By the time they reached shore, a crowd had gathered, authorities were sent for, and the body was gawked at. One of the first reporters to arrive described the scene: "...she was laying on the bank, on her back, with a rope tied around her.... Her forehead and face appeared to have been battered and butchered, to a mummy. Her features were scarcely visible, so much violence had been done to her...she presented the most horrible spectacle that eye could see."
The local justice of the Peace gathered information and the names of witnesses and began an inquest into the matter that evening.
The coroner later described the corpse: "...her face was swollen, the veins were highly distended. There was a mark about the size and shape of a man's thumb on the right side of the neck, near the jugular vein, and two or three marks on the left side resembling the shape of a man's fingers, which led me to believe she had been throttled and partially choked by a man's hand. It appeared as if the wrists had been tied together, and as if she had raised her hands to try to tear something from off her mouth and neck, which was choking and strangling her. The dress was much torn in several places...a piece was torn clean out of this garment, about a foot or 18 inches in width...this same piece was tied round her mouth, with a hard knot at the back part of the neck; I think this was done to smother her cries and that it was probably held tight round her mouth by one of her brutal ravishers.
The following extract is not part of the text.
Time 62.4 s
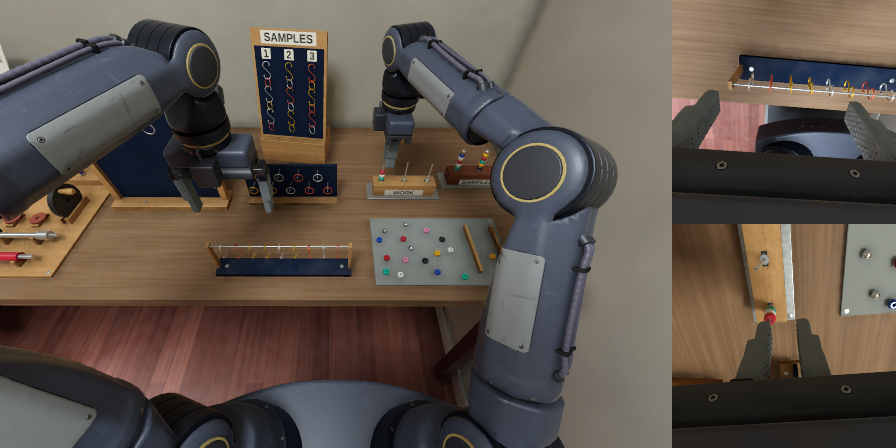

Her hat was off her head at the time of the outrage, and that after her violation and murder had been completed, it was tied on." The doctor concluded that "there was not the slightest trace of pregnancy" and so therefore the woman "had evidently been a person of chastity and correct habits" and that the murder was done by "more than two or three persons."
The description of the violence done to the woman certainly held the inquiry's listeners' attention, but the excitement escalated when a young man named Alfred Crommelin came forward and testified that the battered body was that of his former fiancée, Mary Cecilia Rogers.